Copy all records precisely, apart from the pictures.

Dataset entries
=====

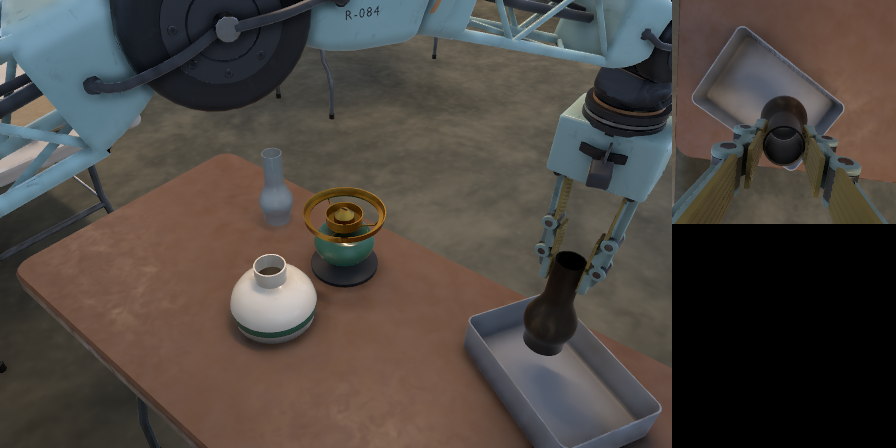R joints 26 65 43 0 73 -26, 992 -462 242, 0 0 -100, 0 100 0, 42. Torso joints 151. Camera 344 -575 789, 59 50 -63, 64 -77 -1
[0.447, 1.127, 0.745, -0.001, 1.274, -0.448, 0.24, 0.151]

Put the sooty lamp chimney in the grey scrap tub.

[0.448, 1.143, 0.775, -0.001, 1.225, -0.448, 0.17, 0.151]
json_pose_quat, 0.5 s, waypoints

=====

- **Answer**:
R joints 26 65 43 0 73 -26, 992 -462 242, 0 0 -100, 0 100 0, 42. Torso joints 151. Camera 344 -575 789, 59 50 -63, 64 -77 -1
[0.447, 1.127, 0.745, -0.001, 1.274, -0.448, 0.24, 0.151]

Put the sooty lamp chimney in the grey scrap tub.

[0.448, 1.143, 0.775, -0.001, 1.225, -0.448, 0.17, 0.151]
json_pose_quat, 0.5 s, waypoints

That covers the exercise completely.